Apart from success on the pitch in the 1971-72 season, the way he involved fans in helping him to improve the side also proved a winner.

His buy-a-player appeal was a direct attempt to involve the supporters in the affairs of their club and Saward led a sponsored walk on Brighton seafront as one of the initial events geared towards generating funds to help him compete in the transfer market.

“Too many people spend too much time shouting about how hard up their club is, and too little time fighting to improve the situation,” Saward said in an article for the April 1971 edition of Football League Review. “You never get success if you sit around.
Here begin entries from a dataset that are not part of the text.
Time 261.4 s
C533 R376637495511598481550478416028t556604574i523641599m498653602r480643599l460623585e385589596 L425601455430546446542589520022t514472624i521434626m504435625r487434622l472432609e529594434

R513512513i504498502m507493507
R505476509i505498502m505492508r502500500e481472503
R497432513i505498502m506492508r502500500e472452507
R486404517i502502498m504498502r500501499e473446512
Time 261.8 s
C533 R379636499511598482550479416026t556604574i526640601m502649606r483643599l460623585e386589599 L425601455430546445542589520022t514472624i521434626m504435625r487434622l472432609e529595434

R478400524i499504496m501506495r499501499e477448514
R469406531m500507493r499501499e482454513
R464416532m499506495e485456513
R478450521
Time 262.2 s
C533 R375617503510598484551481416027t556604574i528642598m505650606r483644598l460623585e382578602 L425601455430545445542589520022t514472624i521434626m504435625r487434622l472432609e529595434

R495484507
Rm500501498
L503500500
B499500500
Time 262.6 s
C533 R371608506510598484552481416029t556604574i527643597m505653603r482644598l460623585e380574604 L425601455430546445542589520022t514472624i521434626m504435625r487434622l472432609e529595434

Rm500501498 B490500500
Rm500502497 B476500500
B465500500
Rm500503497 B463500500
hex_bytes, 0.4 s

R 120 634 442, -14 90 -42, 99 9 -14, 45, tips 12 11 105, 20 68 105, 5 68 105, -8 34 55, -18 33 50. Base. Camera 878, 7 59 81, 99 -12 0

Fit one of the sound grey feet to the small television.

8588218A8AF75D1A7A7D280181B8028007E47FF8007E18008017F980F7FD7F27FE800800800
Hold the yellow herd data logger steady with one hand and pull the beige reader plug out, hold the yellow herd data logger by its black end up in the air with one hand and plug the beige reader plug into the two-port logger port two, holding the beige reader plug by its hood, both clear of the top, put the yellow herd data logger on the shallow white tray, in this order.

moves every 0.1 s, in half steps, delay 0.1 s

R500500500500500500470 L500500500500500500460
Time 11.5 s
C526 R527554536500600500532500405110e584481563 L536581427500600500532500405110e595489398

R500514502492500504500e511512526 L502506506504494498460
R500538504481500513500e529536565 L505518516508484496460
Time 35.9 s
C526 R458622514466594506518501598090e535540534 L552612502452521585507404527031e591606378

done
You must have courage, even audacity, and work hard for survival.”

The first funds generated provided Saward with the money to bring in experienced Bert Murray from Birmingham City, initially on loan, and then permanently. Murray would go on to be voted Player of the Year in 1971-72.

Another player who signed on loan at the same time as Murray was Preston’s Irvine, who recalled in his autobiography, Together Again, how Saward wooed him.
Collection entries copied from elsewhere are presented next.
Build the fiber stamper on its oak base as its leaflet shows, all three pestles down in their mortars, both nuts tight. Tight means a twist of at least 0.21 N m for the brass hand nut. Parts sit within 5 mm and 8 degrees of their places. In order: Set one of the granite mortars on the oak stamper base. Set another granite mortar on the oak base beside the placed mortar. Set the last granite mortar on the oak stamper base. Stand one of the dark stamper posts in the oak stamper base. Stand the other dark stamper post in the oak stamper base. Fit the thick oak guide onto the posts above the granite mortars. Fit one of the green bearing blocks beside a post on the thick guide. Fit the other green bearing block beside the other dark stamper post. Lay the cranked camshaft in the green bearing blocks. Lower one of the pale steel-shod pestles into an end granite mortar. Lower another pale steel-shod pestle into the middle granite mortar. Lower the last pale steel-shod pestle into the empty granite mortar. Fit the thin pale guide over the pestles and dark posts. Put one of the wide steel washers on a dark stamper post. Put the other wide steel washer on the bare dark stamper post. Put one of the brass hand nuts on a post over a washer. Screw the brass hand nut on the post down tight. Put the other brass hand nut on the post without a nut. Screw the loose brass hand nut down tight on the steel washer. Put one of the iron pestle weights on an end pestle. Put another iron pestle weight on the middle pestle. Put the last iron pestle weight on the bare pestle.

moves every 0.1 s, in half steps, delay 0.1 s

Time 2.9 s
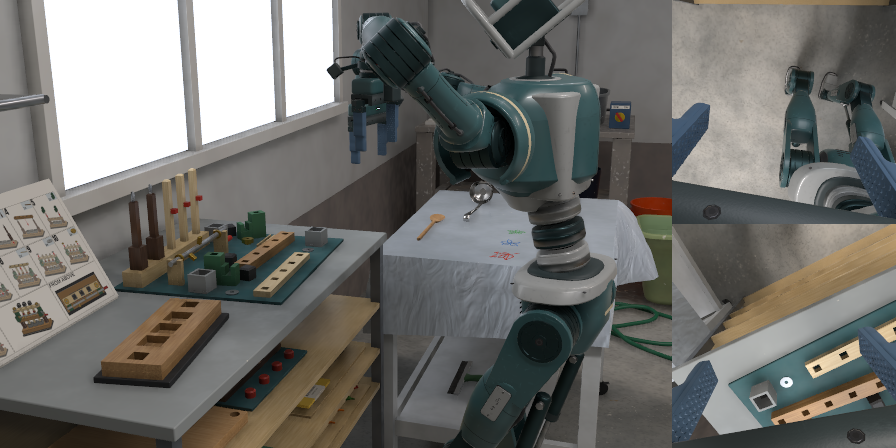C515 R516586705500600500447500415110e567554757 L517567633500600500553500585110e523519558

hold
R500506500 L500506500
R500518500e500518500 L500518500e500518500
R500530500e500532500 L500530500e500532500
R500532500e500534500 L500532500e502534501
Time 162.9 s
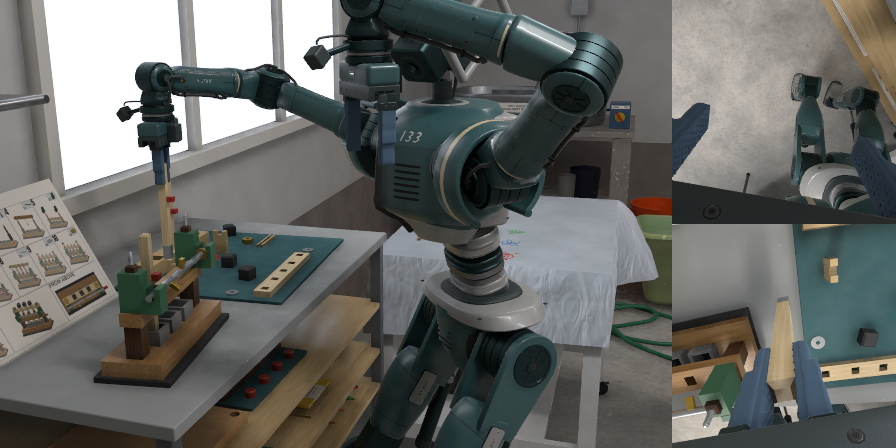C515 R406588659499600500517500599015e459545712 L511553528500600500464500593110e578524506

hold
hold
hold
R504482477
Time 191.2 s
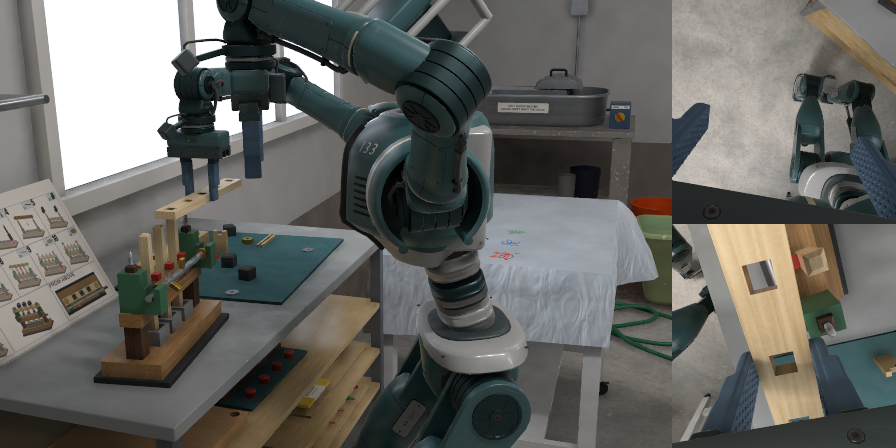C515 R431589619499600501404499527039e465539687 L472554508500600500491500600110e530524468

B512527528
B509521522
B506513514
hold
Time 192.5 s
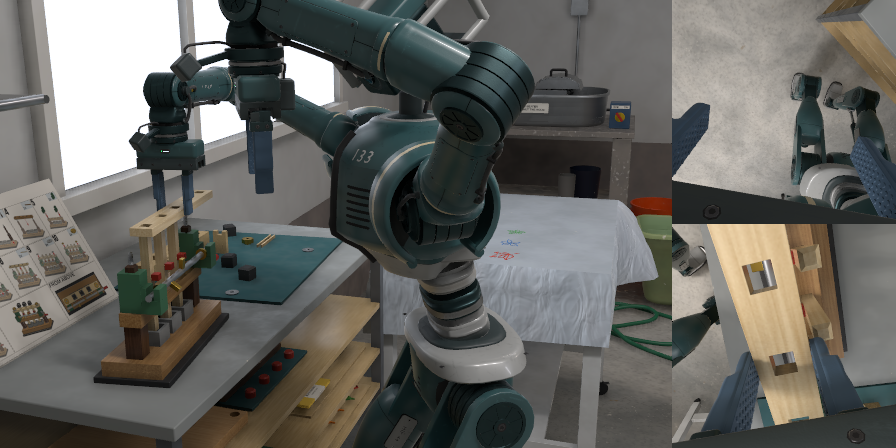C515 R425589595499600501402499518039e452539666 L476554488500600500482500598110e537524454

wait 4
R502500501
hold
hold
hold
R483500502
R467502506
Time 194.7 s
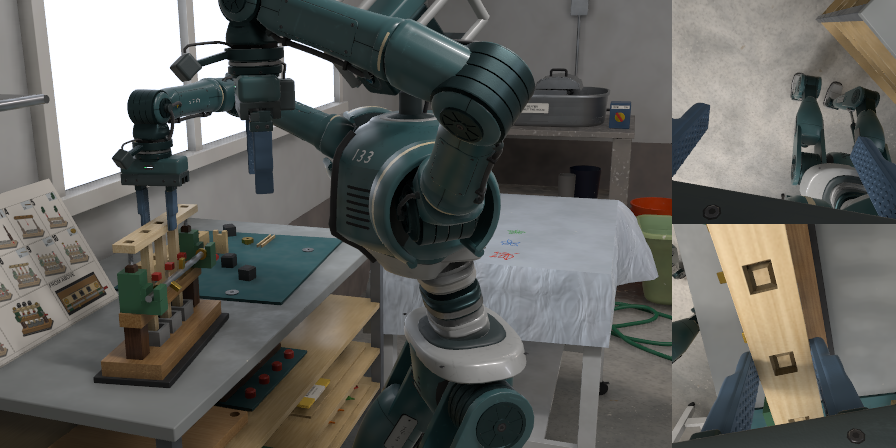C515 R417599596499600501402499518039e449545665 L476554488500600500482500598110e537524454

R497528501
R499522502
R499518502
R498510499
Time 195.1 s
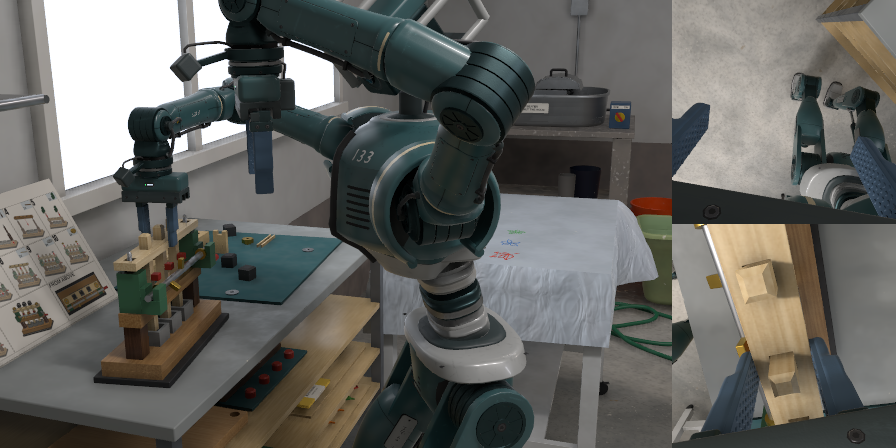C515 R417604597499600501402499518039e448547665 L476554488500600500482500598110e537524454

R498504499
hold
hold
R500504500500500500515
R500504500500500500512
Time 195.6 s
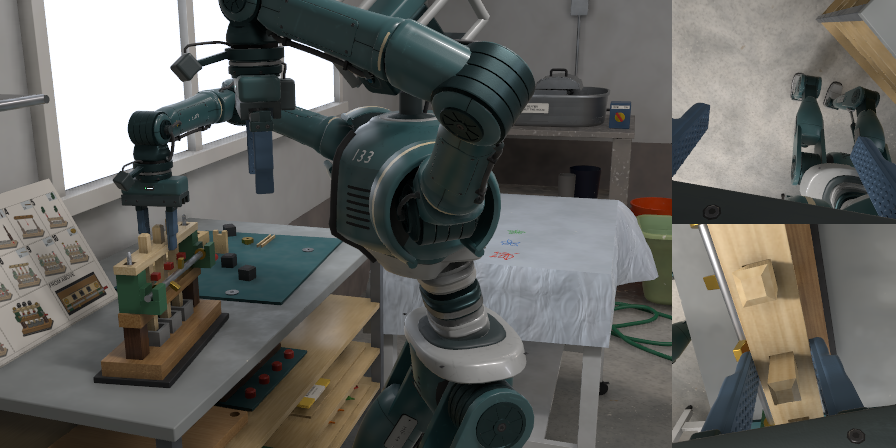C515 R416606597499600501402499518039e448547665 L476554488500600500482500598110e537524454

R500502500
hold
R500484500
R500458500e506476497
“Pat sold me the place with his charm and persuasive ways,” he said, describing the former male model as “extrovert, infectious and bubbly”.
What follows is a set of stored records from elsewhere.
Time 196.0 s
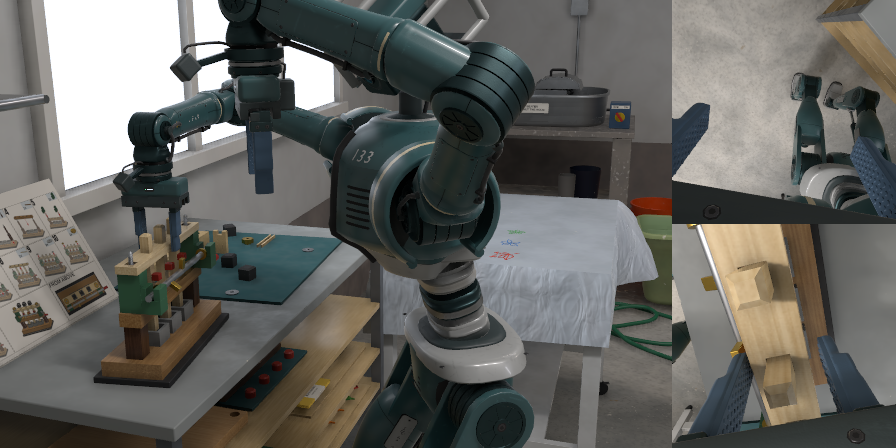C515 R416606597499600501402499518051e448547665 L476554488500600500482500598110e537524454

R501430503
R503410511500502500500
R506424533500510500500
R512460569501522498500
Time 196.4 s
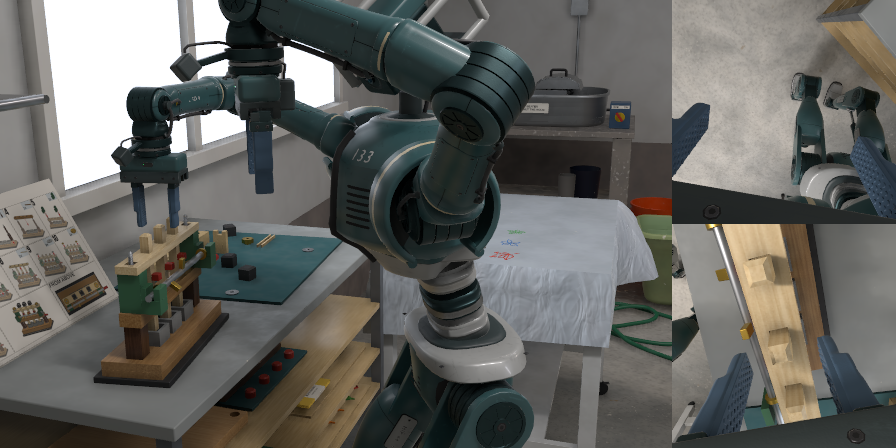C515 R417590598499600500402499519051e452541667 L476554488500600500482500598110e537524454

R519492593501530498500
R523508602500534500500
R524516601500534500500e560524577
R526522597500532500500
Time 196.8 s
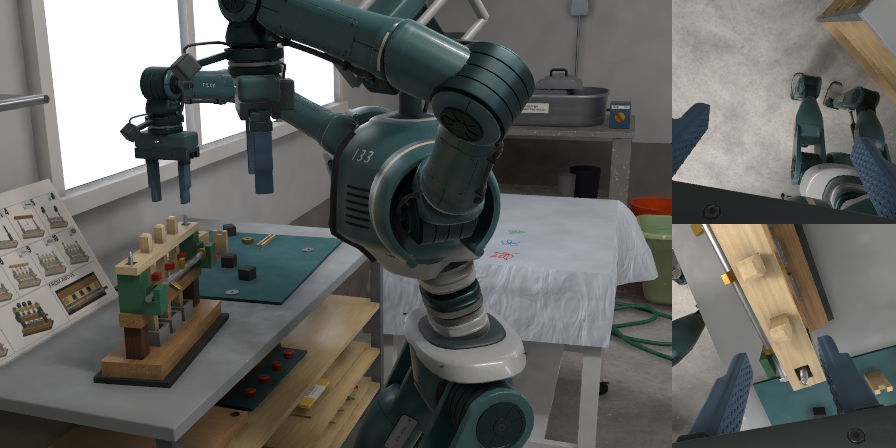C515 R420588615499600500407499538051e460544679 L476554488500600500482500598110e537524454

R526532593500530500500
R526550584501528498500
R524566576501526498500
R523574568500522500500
He added: “Pat Saward was a gem of a manager and a pleasure to play for. He said what he thought, but never offensively; in a matter-of-fact, plain-speaking kind of way, rather than aggressively.”

Irvine continued: “Saward had the knack of making people feel important. He instilled pride and a sense of identity…..Pat loved attacking, entertaining football and worked tirelessly for the club. I would have run through that proverbial brick wall for him.”

As Brighton neared promotion, Irvine said: “Saward, with a joke or a smile, an arm around the shoulder or a bit of geeing up, knew just how to keep a dressing room happy or dispel any tension or nerves.”

Sadly, Irvine’s opinion of Saward shifted dramatically when, during the summer, the manager told him he intended to bring in a replacement – although it was three months before he eventually signed Barry Bridges from Millwall.

Saward and new signings Barry Bridges (left) and Graham Howell

Irvine was in the starting line-up at the beginning of the season and scored six times in 13 league and cup games, but, once Bridges arrived in October, his days were numbered, and, before the year was out, he was sold to Halifax Town in part exchange for Lammie Robertson.

Saward had already dispensed with the services of Albion’s other main promotion season scorer, Kit Napier, along with his former captain, John Napier.

Irvine said that once Albion were promoted, Saward changed. “He seemed to become unapproachable, or at least he did to me, and where once I could see him whenever I wanted, now I seemed to have to book an appointment two or three days in advance. We all had to.”

Teammate Peter O’Sullivan, who had repaired his relationship with Saward after some difficult early exchanges which saw the Welshman transfer-listed, also witnessed a change in the manager.

“We had one or two players who were over the hill and Pat just lost the plot. It was grim,” he told Spencer Vignes in A Few Good Men.

Albion’s tier two fortunes were picked over in some detail in a feature reporter Nick Harling compiled for Goal magazine.

“I didn’t foresee the snags and the type of league the Second Division was,” Saward told him. “It’s the hardest division of the four. Everyone is fighting either to stay in or get out.

“It’s a hell of a hard division. It’s a mixture of the First and Third. It’s good and very hard football. They don’t give you an awful lot of time to play.

“It’s a division governed by fear because to drop out of it is not good, while to get out at the top is fantastic. I didn’t believe the gap would be so different.

“Teams are so well organised and supplement their lack of ability with tremendous defensive play. It’s very hard to get results.”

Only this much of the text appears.